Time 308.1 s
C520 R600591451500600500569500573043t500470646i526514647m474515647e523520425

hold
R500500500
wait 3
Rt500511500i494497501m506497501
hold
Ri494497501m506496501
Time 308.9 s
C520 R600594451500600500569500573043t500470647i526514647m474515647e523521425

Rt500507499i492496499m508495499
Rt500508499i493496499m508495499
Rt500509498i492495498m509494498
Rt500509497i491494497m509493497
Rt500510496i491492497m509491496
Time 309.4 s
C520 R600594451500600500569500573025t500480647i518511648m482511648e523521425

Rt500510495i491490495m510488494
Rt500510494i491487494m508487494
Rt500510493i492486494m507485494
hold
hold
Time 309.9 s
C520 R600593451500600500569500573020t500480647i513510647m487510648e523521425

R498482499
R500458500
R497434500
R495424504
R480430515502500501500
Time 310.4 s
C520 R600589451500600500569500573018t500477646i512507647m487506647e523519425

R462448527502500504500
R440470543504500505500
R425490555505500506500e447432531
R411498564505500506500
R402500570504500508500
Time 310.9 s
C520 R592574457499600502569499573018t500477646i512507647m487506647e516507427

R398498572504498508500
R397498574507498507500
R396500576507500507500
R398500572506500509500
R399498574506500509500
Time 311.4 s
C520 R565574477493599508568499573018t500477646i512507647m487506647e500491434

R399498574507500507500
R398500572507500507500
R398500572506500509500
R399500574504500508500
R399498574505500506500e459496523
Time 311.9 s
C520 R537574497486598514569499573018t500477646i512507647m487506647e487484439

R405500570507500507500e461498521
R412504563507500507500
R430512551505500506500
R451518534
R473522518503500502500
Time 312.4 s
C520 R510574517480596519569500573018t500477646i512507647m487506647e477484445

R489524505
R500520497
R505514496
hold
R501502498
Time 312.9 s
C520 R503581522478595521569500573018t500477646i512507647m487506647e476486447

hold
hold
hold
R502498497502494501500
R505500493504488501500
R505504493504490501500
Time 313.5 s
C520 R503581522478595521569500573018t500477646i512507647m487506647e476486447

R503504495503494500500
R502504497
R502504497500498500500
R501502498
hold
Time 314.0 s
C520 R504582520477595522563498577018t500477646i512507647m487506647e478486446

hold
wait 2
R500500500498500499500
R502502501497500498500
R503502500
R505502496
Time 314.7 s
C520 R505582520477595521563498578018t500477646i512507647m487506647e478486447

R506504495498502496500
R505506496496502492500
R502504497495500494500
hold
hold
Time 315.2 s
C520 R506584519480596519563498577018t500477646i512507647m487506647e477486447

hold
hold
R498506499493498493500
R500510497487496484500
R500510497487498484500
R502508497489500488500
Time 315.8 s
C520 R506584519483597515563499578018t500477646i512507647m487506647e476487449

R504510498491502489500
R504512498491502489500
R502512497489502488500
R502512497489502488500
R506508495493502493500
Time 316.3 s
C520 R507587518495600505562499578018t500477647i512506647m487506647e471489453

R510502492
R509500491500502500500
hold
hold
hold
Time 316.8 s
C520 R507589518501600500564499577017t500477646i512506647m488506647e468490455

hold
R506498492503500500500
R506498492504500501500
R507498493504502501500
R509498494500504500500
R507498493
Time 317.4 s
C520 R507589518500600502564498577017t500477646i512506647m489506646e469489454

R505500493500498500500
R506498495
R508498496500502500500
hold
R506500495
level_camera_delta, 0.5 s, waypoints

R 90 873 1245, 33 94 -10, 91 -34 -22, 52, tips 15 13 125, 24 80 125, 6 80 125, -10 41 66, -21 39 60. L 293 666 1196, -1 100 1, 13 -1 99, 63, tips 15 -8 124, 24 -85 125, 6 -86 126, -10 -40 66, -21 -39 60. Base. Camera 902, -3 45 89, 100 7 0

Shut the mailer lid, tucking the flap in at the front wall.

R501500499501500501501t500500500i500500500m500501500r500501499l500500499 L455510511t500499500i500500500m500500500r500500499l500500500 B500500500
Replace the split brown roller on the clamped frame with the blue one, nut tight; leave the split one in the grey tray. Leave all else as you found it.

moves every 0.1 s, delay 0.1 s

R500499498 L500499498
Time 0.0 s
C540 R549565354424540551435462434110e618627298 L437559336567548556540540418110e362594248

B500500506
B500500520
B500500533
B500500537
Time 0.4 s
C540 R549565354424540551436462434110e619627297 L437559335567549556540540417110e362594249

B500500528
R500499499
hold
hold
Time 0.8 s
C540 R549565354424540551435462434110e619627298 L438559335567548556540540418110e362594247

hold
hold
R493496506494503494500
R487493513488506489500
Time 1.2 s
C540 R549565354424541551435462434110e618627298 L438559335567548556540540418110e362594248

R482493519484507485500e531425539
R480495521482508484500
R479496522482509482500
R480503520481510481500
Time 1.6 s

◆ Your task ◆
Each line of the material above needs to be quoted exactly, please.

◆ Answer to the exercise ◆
Time 308.1 s
C520 R600591451500600500569500573043t500470646i526514647m474515647e523520425

hold
R500500500
wait 3
Rt500511500i494497501m506497501
hold
Ri494497501m506496501
Time 308.9 s
C520 R600594451500600500569500573043t500470647i526514647m474515647e523521425

Rt500507499i492496499m508495499
Rt500508499i493496499m508495499
Rt500509498i492495498m509494498
Rt500509497i491494497m509493497
Rt500510496i491492497m509491496
Time 309.4 s
C520 R600594451500600500569500573025t500480647i518511648m482511648e523521425

Rt500510495i491490495m510488494
Rt500510494i491487494m508487494
Rt500510493i492486494m507485494
hold
hold
Time 309.9 s
C520 R600593451500600500569500573020t500480647i513510647m487510648e523521425

R498482499
R500458500
R497434500
R495424504
R480430515502500501500
Time 310.4 s
C520 R600589451500600500569500573018t500477646i512507647m487506647e523519425

R462448527502500504500
R440470543504500505500
R425490555505500506500e447432531
R411498564505500506500
R402500570504500508500
Time 310.9 s
C520 R592574457499600502569499573018t500477646i512507647m487506647e516507427

R398498572504498508500
R397498574507498507500
R396500576507500507500
R398500572506500509500
R399498574506500509500
Time 311.4 s
C520 R565574477493599508568499573018t500477646i512507647m487506647e500491434

R399498574507500507500
R398500572507500507500
R398500572506500509500
R399500574504500508500
R399498574505500506500e459496523
Time 311.9 s
C520 R537574497486598514569499573018t500477646i512507647m487506647e487484439

R405500570507500507500e461498521
R412504563507500507500
R430512551505500506500
R451518534
R473522518503500502500
Time 312.4 s
C520 R510574517480596519569500573018t500477646i512507647m487506647e477484445

R489524505
R500520497
R505514496
hold
R501502498
Time 312.9 s
C520 R503581522478595521569500573018t500477646i512507647m487506647e476486447

hold
hold
hold
R502498497502494501500
R505500493504488501500
R505504493504490501500
Time 313.5 s
C520 R503581522478595521569500573018t500477646i512507647m487506647e476486447

R503504495503494500500
R502504497
R502504497500498500500
R501502498
hold
Time 314.0 s
C520 R504582520477595522563498577018t500477646i512507647m487506647e478486446

hold
wait 2
R500500500498500499500
R502502501497500498500
R503502500
R505502496
Time 314.7 s
C520 R505582520477595521563498578018t500477646i512507647m487506647e478486447

R506504495498502496500
R505506496496502492500
R502504497495500494500
hold
hold
Time 315.2 s
C520 R506584519480596519563498577018t500477646i512507647m487506647e477486447

hold
hold
R498506499493498493500
R500510497487496484500
R500510497487498484500
R502508497489500488500
Time 315.8 s
C520 R506584519483597515563499578018t500477646i512507647m487506647e476487449

R504510498491502489500
R504512498491502489500
R502512497489502488500
R502512497489502488500
R506508495493502493500
Time 316.3 s
C520 R507587518495600505562499578018t500477647i512506647m487506647e471489453

R510502492
R509500491500502500500
hold
hold
hold
Time 316.8 s
C520 R507589518501600500564499577017t500477646i512506647m488506647e468490455

hold
R506498492503500500500
R506498492504500501500
R507498493504502501500
R509498494500504500500
R507498493
Time 317.4 s
C520 R507589518500600502564498577017t500477646i512506647m489506646e469489454

R505500493500498500500
R506498495
R508498496500502500500
hold
R506500495
level_camera_delta, 0.5 s, waypoints

R 90 873 1245, 33 94 -10, 91 -34 -22, 52, tips 15 13 125, 24 80 125, 6 80 125, -10 41 66, -21 39 60. L 293 666 1196, -1 100 1, 13 -1 99, 63, tips 15 -8 124, 24 -85 125, 6 -86 126, -10 -40 66, -21 -39 60. Base. Camera 902, -3 45 89, 100 7 0

Shut the mailer lid, tucking the flap in at the front wall.

R501500499501500501501t500500500i500500500m500501500r500501499l500500499 L455510511t500499500i500500500m500500500r500500499l500500500 B500500500
Replace the split brown roller on the clamped frame with the blue one, nut tight; leave the split one in the grey tray. Leave all else as you found it.

moves every 0.1 s, delay 0.1 s

R500499498 L500499498
Time 0.0 s
C540 R549565354424540551435462434110e618627298 L437559336567548556540540418110e362594248

B500500506
B500500520
B500500533
B500500537
Time 0.4 s
C540 R549565354424540551436462434110e619627297 L437559335567549556540540417110e362594249

B500500528
R500499499
hold
hold
Time 0.8 s
C540 R549565354424540551435462434110e619627298 L438559335567548556540540418110e362594247

hold
hold
R493496506494503494500
R487493513488506489500
Time 1.2 s
C540 R549565354424541551435462434110e618627298 L438559335567548556540540418110e362594248

R482493519484507485500e531425539
R480495521482508484500
R479496522482509482500
R480503520481510481500
Time 1.6 s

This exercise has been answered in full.